A lab that isn't able to quickly make use of the literature is at a competitive disadvantage.
Find out what’s missing from the analyses of your transcriptomic datasets.
The biomedical literature record within PubMed is a rich source of associative information but it is too vast to permit comprehensive manual review. Since 1990 there are > 20 million new publications, 12.5 million mention one or more human genes, 8.5 million mention one or more pathways, 2.2 million discuss neoplastic diseases, 1.5 million discuss CVD and so on. And modern high content genomic technologies are producing data at rates that outpace meaningful interpretation by legacy analysis platforms and bioinformatics techniques.
We have created Literature Lab™, the only data mining platform that identifies statistically significant associations between gene lists and key concepts in the literature.
WHY IS LITERATURE LAB’S APPROACH TO GENE DATASET ENRICHMENT SO IMPORTANT?

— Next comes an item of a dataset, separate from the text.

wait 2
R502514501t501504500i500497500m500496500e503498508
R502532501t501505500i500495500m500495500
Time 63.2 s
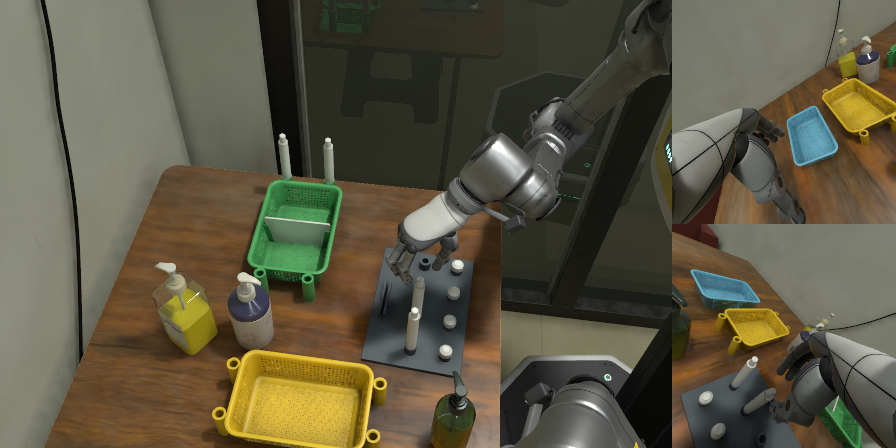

Virtually all annotation engines, no matter what their algorithm is - some take gene lists and work on those, some, like GSEA, take the entire data set of change values...what they are working with is finite groups of genes.
What they do is simply map those genes into your data whether it is a gene list, or a full data set and simply ask: “Is this gene set doing something non-random?” This approach does have value, for example, consider a good tool like DAVID - it has a good search algorithm and ranking system and large databases. It is fast and it can evaluate a gene list and look for enrichment (non-random patterns) scanning through every list in its database. However, this approach, is completely dependent on the nature of the constituent gene lists. So where do gene lists come from? Well they come from different types of information, e.g.: GO. The GO categories simply try to locate genes into bins of functional significance/relatedness. There's nothing wrong with that, but those lists are all finite...once you are in that tnf-alpha pathway, that's it...they have 35 genes in that pathway, job done.
Literature Lab™ finds enrichment in real time between the literature and the gene data set, and the analysis is totally unique to that gene list. It is not dependent on any a priori knowledge. Every one of your gene lists has unique qualities – and is accordingly viewed as a unique entity in the Literature Lab™ PLUS analysis. For example, in the case study, below, on data from two different days Literature Lab™ was able to tease out statistically significant associations in the nitric oxide pathway (p-values .0005, .0006). Although there were some overlapping genes there was plenty of non-overlap as is shown in the report, but each list mapped separately to a nitric oxide pathway identification. This happened because the genes were associated with terms that connected with the NO pathway in the literature. Each list was unique and each one in its own right was related to NO. This is very important because Literature Lab™ PLUS didn't interrogate with a preset list of genes to say “this is the NO group, how is the data doing against this list”. The analysis is dynamic, depending on the list and the identified associations.
A Literature Lab™ Use Case
Situation: A bioinformatics expert at a major research university was asked to analyze data from a time course experiment on 7 patients. The scientist needed to “push” the data in order to see differential gene expression activity. The data proved to be uniform, and many small changes were observed to be operating in a coordinated fashion. However, standard enrichment analysis tools were unable to provide useful information about the functional roles of the gene sets.
Functional Analysis: Literature Lab™ was used to compare the data from days 3 and 7. The Nitric Oxide Signaling pathway was immediately shown to be strongly associated with both data sets, and Inflammatory Response was strongly associated with day 7. These findings were highly relevant to the biology under analysis.
Results: The view below is a composite of several Literature Lab screens showing the NOS pathway associations on both days 3 and 7. The insets list the genes driving the association at each time point, and indicate that the gene sets are not highly overlapping.
There is some overlap, but the gene sets are distinctly different.
Plotting the expression of the genes elevated in the patients vs control between days 3 and 7 clearly illustrates the differential regulation between the two phenotypes and that the drivers are the NOS signaling genes.
In this Case Study the data sets from the two days had significant non-overlap, but each one uniquely had a statistically significant association with the Nitric Oxide pathway, along with the Inflammatory Response pathway on day seven. Each list had genes that were associated with these pathways in the literature, but there were not enough canonical genes or other data in these lists to enable enrichment by conventional gene list-and ontology-based tools.
Analysis of the metabolites in the patients confirmed the associations revealed by Literature Lab™.
Note that the Use Case employed Literature Lab’s ability to show trends and identify similarities and differences in the results of multiple dataset analyses.